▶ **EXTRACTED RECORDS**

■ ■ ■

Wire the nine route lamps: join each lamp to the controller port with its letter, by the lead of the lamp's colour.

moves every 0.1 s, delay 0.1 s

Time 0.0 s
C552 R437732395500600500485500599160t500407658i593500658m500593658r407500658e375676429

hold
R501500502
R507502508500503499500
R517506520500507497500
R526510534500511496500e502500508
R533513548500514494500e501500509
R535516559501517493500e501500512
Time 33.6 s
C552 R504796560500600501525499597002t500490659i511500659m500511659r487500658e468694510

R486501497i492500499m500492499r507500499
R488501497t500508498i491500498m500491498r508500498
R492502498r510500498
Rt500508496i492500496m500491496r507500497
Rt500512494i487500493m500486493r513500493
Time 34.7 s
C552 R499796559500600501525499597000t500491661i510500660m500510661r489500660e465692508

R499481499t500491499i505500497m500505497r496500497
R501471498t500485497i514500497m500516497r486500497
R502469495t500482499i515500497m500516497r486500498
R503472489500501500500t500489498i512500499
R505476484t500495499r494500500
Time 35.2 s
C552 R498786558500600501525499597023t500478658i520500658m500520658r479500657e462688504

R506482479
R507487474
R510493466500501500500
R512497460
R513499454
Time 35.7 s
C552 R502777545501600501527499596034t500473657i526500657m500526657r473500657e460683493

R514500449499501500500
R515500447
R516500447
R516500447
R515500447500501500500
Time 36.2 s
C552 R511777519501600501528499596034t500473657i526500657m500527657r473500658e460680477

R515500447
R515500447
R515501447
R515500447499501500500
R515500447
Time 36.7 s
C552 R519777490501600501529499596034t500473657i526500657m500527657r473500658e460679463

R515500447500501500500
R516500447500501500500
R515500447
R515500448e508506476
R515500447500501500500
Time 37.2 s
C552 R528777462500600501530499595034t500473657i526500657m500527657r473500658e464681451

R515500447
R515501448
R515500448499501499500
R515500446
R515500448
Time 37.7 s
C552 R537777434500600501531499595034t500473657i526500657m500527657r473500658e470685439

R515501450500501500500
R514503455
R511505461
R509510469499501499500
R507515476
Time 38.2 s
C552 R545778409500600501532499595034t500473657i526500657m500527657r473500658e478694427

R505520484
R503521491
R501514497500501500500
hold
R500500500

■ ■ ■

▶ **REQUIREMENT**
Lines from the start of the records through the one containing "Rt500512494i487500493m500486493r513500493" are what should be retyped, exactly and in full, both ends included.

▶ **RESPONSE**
Wire the nine route lamps: join each lamp to the controller port with its letter, by the lead of the lamp's colour.

moves every 0.1 s, delay 0.1 s

Time 0.0 s
C552 R437732395500600500485500599160t500407658i593500658m500593658r407500658e375676429

hold
R501500502
R507502508500503499500
R517506520500507497500
R526510534500511496500e502500508
R533513548500514494500e501500509
R535516559501517493500e501500512
Time 33.6 s
C552 R504796560500600501525499597002t500490659i511500659m500511659r487500658e468694510

R486501497i492500499m500492499r507500499
R488501497t500508498i491500498m500491498r508500498
R492502498r510500498
Rt500508496i492500496m500491496r507500497
Rt500512494i487500493m500486493r513500493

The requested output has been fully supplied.